Orange Peal, 2005
REVIEW BY: Paul Hanson
ORIGINALLY PUBLISHED: 04/28/2006
I don't usually spend a lot of time with the artwork on a CD, but the the cover of Dexter Danger's Hellafornia demands attention. Imagine a super hero, complete with cape, flying near the Golden Gate Bridge. If you look very carefully, you notice the emblem on his shirt. It's a heart with a line through the middle and a safety pin holding it together. It's the perfect symbol for this release.
Ever since I heard Count The Stars' Never be Taken Alive, I've been waiting for another band to grab me and not release me. I found that band: Dexter Danger. This quartet from California bring an energy and determination to their music that captures you and doesn't release you. I can sit down and listen to this release over and over. It has the same magical quality, for me, that Count The Stars has -- great musicianship, an awareness of melody and introspective lyrics. The vocals/guitars of Aymen Trouble melt into the pounding drums of Russ Akin, who is locked in with bassist Isaiah Sanchez. Lead guitarist Miguel Ceja provides interesting solos and another layer to the music.
I like this release so much because Dexter Danger tackle the main subject of my other favorite bands, namely Spitafield, Count The Stars, Somehow Hollow, and Project Bottlecap. The main subject of this release is relationships, mainly the ugly ones. "No Disgrace Like Home" confronts parental abandonment when Trouble sings, "So don't bother because we turned out okay / And we didn't need your guidance anyway / You're the reason we are who [we] are today / And as for us, I guess there's no disgrace like home." Later, he sings about the frustration that has resulted from this relationship when he declares "We saw you once or twice, when you had the time / It's great to see that you've prioritized your life."
Another strong track is "System Overload," which should have opened the disc, since the riff and vocals are the best ones here. After a subtle guitar intro, the intensity is turned up when vocalist Trouble belts out "I hope it's okay / If I tell you that I fucking hate you." The harmonies are perfect and the music captures the frustration of this relationship. That hatred comes out when Trouble sings, "You better pray that all the demons won't come back to haunt you / 'Cause you know that I'll be waiting there with a smile to taunt you."
"The Angel That Got Away" is the closest track to a ballad on this release, with words such as "I've been desparate to see your face / Never thought it would cause so much pain" on top of beautiful violins and an acoustic guitar. There's more pain in my favorite track on this release, "Return To Sender," which tells the story of being on tour, sending letters to the special person left behind, and finding out that they were all marked returned to sender. It captures the magic of the band.
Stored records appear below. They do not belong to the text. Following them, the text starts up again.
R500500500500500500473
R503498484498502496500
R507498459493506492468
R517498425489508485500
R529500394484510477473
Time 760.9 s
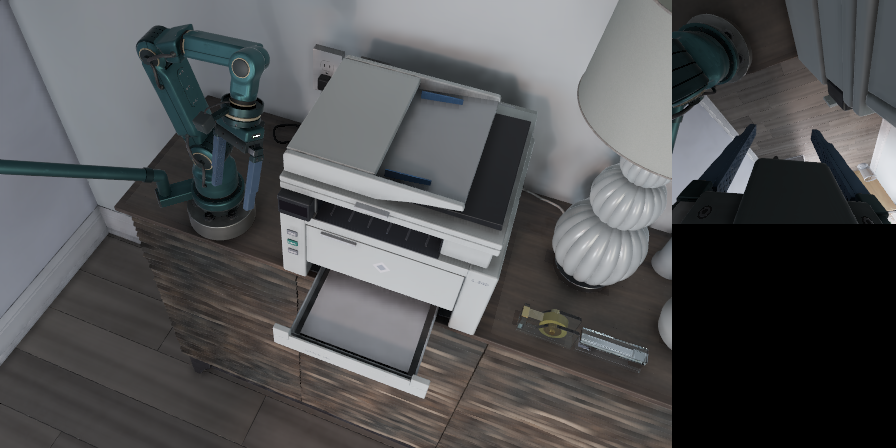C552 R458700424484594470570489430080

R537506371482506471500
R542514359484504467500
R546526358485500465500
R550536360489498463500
Another great track that makes me chuckle is "See You In Hell." No, it's not a Grim Reaper cover -- Dexter Danger wrote it. This song deals with another chaotic relationship when Trouble sings, "I've got some knives stuck in my back / From all the friends I used to have / Revenge is sweet I hear her say / The only faith that I believe." What makes me chuckle is how this song leads into the last hidden track, a vulgar answering machine message followed by a hilarious vocal collaboration. It summarizes the release perfectly.
Dexter Danger joins the ranks of my favorite bands. Their musicianship is tight and their lyrics give you something to think about. While I don't wish to be in their world, dealing with their issues, I think Hellafornia gives me just the right amount of pain.